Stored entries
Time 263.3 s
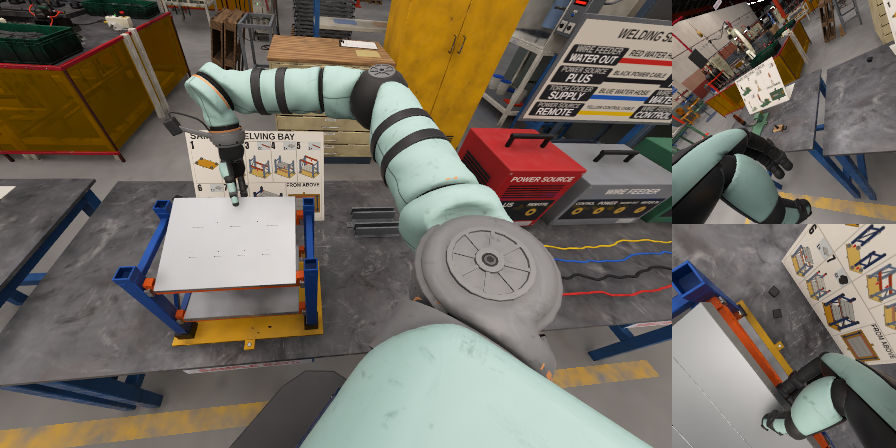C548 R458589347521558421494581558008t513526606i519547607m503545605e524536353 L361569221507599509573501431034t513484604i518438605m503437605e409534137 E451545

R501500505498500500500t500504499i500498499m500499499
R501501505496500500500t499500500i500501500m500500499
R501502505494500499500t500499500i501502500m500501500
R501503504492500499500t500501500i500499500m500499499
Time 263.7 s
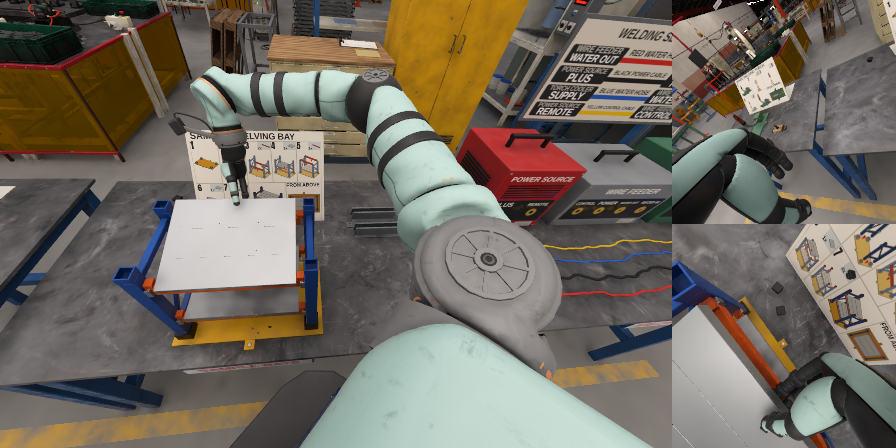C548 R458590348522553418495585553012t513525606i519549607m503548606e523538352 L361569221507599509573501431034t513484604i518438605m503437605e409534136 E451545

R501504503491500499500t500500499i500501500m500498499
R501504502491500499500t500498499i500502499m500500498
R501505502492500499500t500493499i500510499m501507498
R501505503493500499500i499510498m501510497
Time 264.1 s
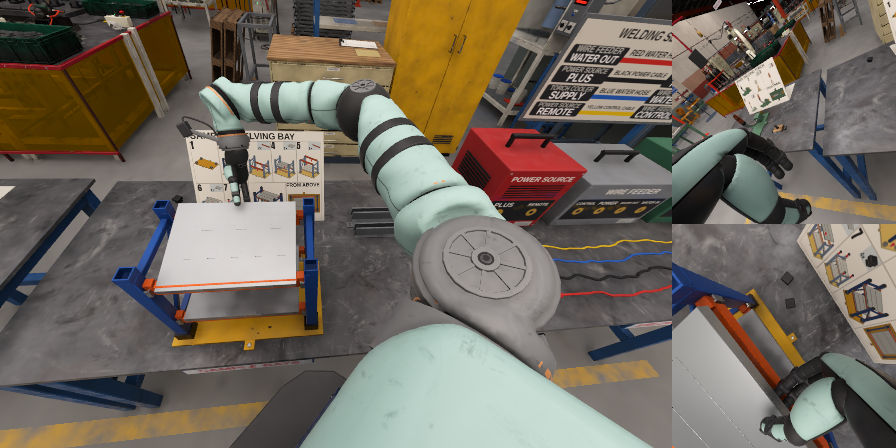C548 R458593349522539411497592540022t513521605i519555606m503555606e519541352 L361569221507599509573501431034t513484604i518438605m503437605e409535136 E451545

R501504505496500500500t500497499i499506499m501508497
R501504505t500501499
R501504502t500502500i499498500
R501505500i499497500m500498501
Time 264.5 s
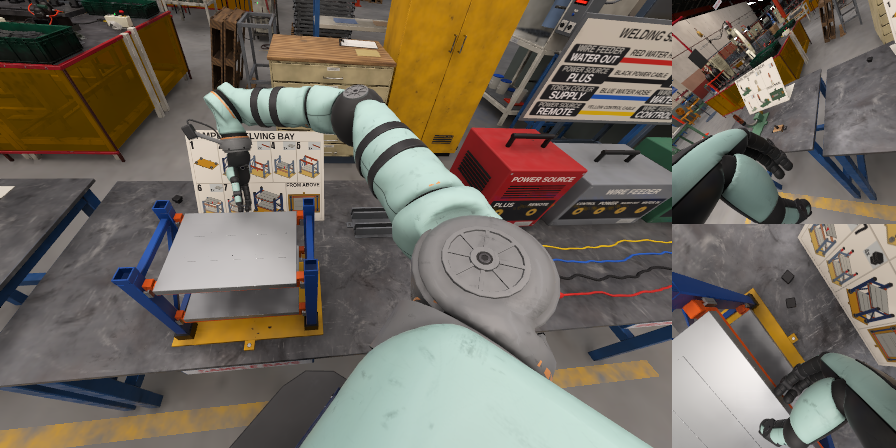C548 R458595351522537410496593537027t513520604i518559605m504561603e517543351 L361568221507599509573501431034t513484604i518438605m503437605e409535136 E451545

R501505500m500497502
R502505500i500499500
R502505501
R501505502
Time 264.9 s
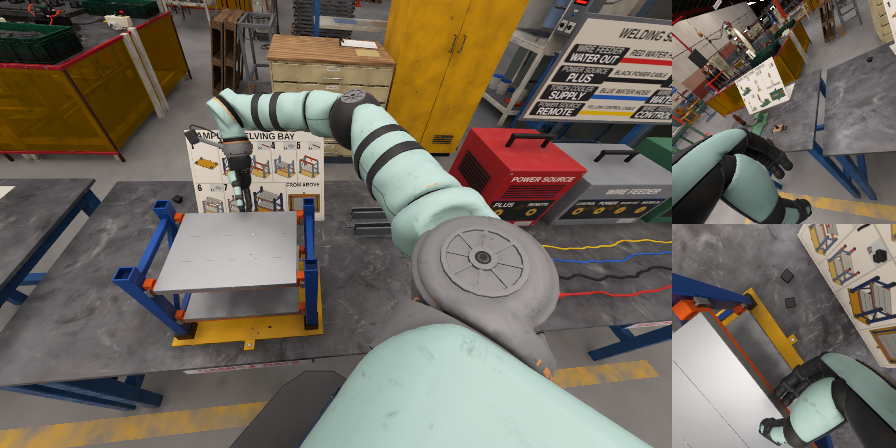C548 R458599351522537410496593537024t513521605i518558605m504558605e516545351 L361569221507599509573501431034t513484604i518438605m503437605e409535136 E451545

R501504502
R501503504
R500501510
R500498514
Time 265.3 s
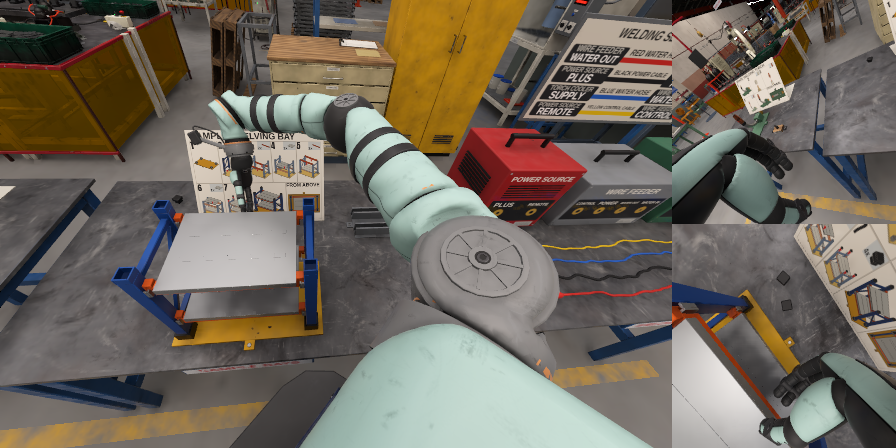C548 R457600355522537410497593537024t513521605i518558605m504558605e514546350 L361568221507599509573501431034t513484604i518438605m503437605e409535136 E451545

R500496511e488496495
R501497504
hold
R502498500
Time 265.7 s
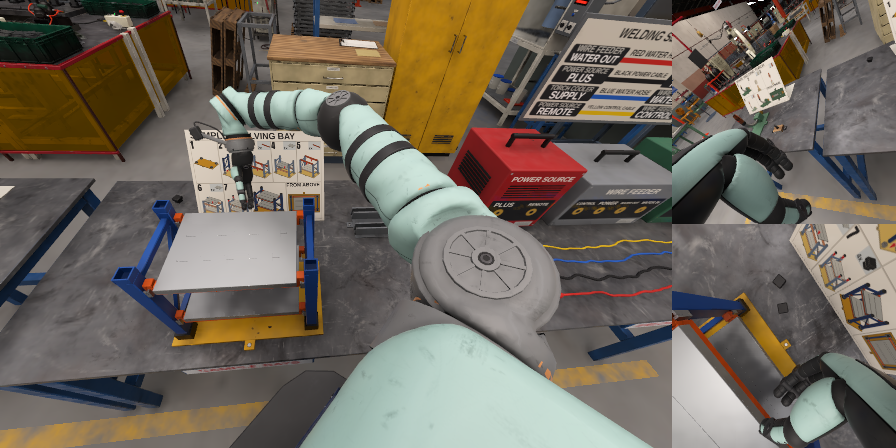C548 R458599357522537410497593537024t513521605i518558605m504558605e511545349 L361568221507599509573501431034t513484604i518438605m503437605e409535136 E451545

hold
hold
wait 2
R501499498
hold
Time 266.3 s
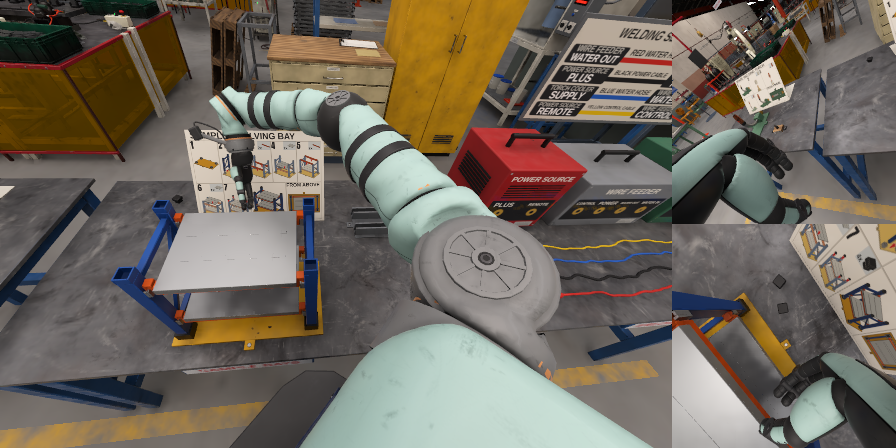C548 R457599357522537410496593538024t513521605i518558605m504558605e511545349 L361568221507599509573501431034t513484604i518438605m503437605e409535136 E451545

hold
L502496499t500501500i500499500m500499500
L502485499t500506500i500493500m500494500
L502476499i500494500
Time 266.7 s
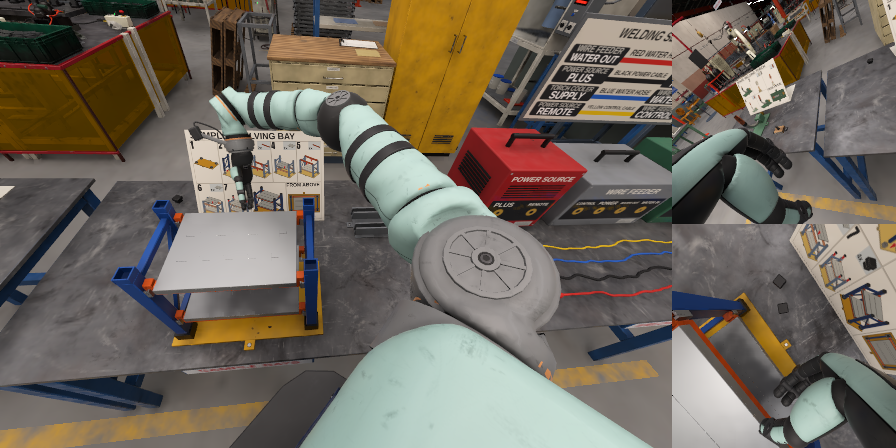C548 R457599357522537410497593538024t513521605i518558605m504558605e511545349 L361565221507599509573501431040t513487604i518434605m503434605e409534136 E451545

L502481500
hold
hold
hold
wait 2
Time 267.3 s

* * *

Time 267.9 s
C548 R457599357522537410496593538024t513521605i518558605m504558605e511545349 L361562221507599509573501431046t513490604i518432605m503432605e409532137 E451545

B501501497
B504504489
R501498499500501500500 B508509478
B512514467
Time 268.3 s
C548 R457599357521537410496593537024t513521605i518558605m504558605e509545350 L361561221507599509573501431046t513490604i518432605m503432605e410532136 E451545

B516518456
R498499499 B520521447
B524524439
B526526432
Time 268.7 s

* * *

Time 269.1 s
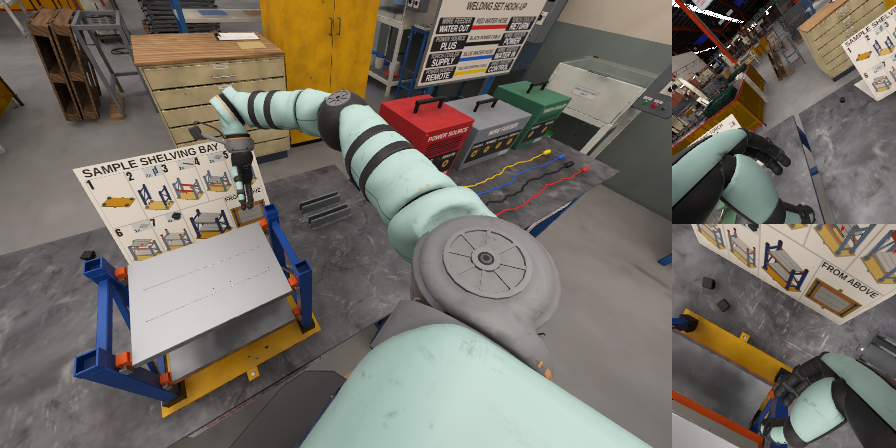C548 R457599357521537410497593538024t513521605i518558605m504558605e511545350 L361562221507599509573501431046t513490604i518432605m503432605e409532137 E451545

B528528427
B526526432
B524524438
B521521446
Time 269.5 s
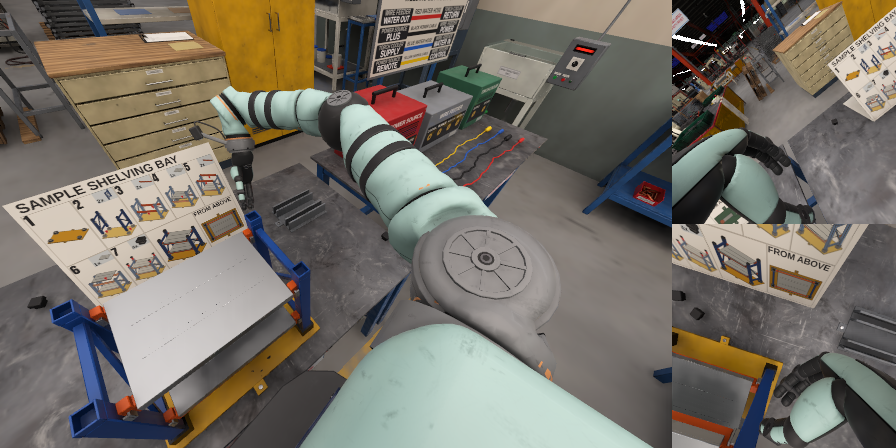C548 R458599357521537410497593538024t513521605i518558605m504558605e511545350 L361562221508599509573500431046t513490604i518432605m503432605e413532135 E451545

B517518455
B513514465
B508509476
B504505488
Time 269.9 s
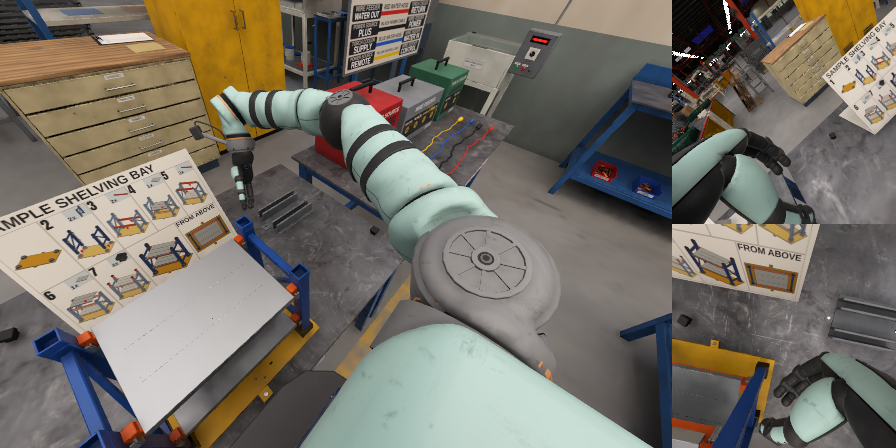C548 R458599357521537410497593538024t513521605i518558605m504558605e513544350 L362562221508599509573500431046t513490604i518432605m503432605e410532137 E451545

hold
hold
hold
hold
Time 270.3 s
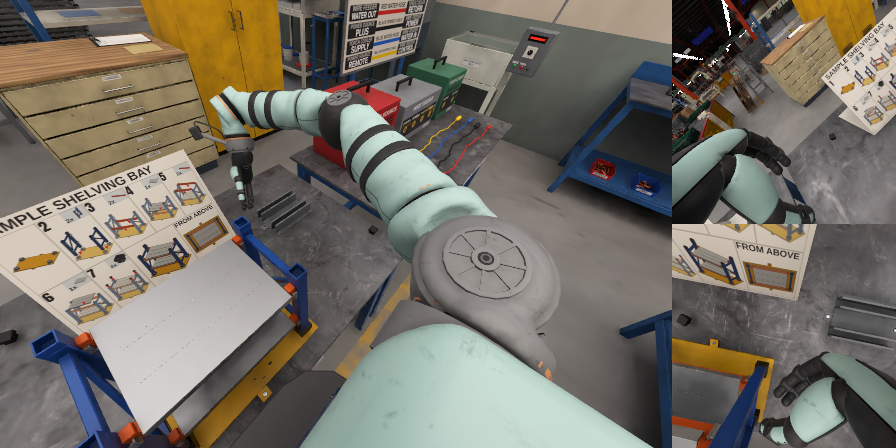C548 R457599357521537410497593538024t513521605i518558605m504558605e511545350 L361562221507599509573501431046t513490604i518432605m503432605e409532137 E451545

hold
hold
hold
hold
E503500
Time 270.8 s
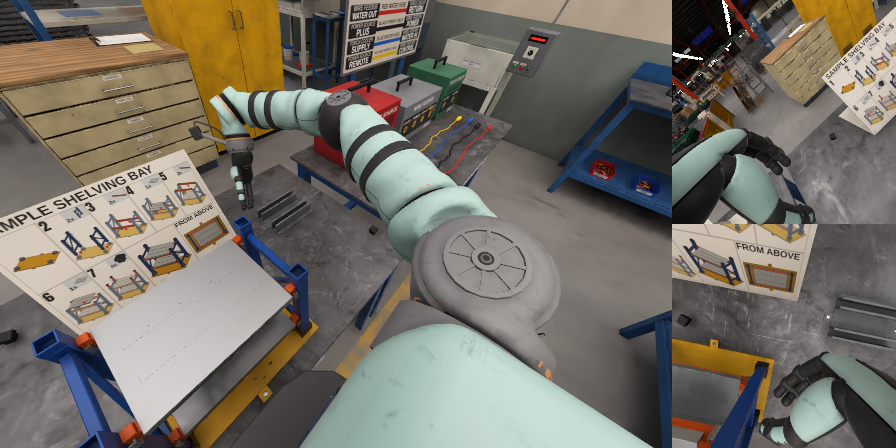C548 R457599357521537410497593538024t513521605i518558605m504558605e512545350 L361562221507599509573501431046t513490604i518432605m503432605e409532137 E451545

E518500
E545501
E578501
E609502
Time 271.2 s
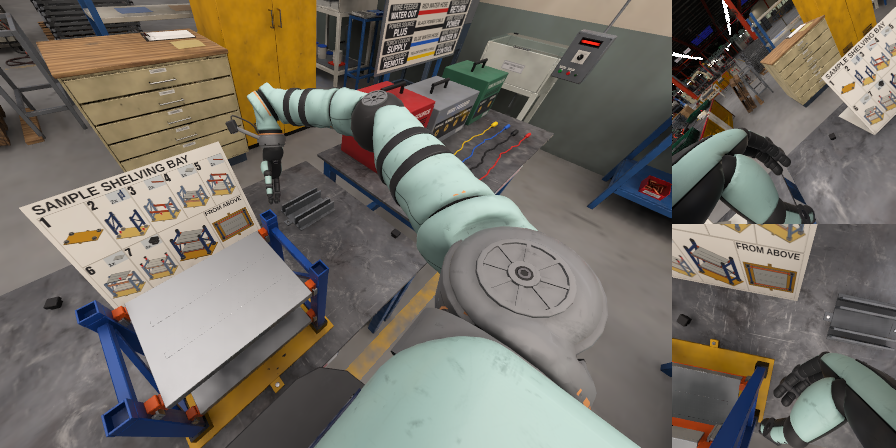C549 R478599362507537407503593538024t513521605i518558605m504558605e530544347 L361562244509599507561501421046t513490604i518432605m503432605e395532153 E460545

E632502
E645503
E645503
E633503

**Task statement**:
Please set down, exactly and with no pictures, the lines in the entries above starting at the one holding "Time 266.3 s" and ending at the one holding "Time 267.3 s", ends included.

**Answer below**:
Time 266.3 s
C548 R457599357522537410496593538024t513521605i518558605m504558605e511545349 L361568221507599509573501431034t513484604i518438605m503437605e409535136 E451545

hold
L502496499t500501500i500499500m500499500
L502485499t500506500i500493500m500494500
L502476499i500494500
Time 266.7 s
C548 R457599357522537410497593538024t513521605i518558605m504558605e511545349 L361565221507599509573501431040t513487604i518434605m503434605e409534136 E451545

L502481500
hold
hold
hold
wait 2
Time 267.3 s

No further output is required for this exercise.